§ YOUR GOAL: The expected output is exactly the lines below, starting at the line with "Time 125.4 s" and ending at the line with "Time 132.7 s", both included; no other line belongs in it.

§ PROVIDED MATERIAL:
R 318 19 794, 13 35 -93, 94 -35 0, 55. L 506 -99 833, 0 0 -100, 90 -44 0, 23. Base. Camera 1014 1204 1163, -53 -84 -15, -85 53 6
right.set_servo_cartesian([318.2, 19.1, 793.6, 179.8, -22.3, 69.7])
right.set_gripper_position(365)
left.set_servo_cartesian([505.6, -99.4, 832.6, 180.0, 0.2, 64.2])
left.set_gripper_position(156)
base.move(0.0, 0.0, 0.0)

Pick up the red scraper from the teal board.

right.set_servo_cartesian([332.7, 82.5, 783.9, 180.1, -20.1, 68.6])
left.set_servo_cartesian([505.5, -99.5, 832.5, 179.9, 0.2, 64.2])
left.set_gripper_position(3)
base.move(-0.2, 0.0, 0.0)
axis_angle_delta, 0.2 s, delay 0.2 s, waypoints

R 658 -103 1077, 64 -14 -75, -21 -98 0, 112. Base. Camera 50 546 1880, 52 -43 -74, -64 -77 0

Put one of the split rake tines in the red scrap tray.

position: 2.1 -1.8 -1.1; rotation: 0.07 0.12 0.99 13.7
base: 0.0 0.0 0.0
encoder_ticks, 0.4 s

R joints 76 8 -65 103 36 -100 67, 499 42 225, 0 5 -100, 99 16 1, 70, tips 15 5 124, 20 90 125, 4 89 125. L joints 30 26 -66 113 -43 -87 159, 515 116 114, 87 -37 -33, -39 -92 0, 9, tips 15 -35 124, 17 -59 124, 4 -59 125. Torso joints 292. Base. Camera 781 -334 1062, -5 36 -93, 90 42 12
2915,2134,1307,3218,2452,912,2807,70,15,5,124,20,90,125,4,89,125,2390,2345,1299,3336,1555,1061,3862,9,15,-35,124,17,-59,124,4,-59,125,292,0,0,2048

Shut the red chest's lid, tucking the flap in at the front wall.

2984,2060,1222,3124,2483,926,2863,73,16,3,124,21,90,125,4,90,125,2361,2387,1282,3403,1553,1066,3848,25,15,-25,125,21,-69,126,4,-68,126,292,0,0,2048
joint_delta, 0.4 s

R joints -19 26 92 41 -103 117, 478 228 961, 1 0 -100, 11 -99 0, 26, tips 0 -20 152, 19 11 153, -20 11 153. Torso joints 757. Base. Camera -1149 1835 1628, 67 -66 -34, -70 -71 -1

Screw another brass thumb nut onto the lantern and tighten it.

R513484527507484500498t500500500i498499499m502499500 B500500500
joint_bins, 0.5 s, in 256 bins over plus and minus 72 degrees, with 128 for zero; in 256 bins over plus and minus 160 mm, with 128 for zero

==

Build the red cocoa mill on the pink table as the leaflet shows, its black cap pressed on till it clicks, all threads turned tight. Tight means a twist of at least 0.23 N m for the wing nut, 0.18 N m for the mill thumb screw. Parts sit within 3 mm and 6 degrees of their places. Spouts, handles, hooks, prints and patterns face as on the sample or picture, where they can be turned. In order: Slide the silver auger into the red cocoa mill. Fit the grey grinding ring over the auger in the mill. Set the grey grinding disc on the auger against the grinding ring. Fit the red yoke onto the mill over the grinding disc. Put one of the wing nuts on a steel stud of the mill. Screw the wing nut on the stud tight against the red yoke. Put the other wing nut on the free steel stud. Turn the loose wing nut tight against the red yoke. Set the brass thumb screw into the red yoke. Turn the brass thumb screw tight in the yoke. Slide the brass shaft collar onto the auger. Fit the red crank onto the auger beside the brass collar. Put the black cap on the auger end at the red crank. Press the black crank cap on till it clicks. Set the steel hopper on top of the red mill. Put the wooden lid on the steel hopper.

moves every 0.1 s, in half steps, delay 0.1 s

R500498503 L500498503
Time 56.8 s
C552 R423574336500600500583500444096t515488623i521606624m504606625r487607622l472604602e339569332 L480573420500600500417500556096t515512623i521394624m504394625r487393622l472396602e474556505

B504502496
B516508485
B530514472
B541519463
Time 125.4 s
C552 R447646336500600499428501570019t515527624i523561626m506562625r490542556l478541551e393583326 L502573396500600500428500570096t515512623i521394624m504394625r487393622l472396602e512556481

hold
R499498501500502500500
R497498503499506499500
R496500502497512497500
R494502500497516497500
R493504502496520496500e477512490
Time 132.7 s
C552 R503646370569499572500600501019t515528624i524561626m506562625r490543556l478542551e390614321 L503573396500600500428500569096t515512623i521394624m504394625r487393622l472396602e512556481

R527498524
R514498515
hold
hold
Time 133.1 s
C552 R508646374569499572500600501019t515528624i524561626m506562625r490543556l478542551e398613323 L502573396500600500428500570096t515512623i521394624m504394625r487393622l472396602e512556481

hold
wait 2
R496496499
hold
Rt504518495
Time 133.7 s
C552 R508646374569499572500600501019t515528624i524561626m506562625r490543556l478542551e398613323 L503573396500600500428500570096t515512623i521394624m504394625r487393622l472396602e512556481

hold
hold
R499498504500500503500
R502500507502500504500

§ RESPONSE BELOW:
Time 125.4 s
C552 R447646336500600499428501570019t515527624i523561626m506562625r490542556l478541551e393583326 L502573396500600500428500570096t515512623i521394624m504394625r487393622l472396602e512556481

hold
R499498501500502500500
R497498503499506499500
R496500502497512497500
R494502500497516497500
R493504502496520496500e477512490
Time 132.7 s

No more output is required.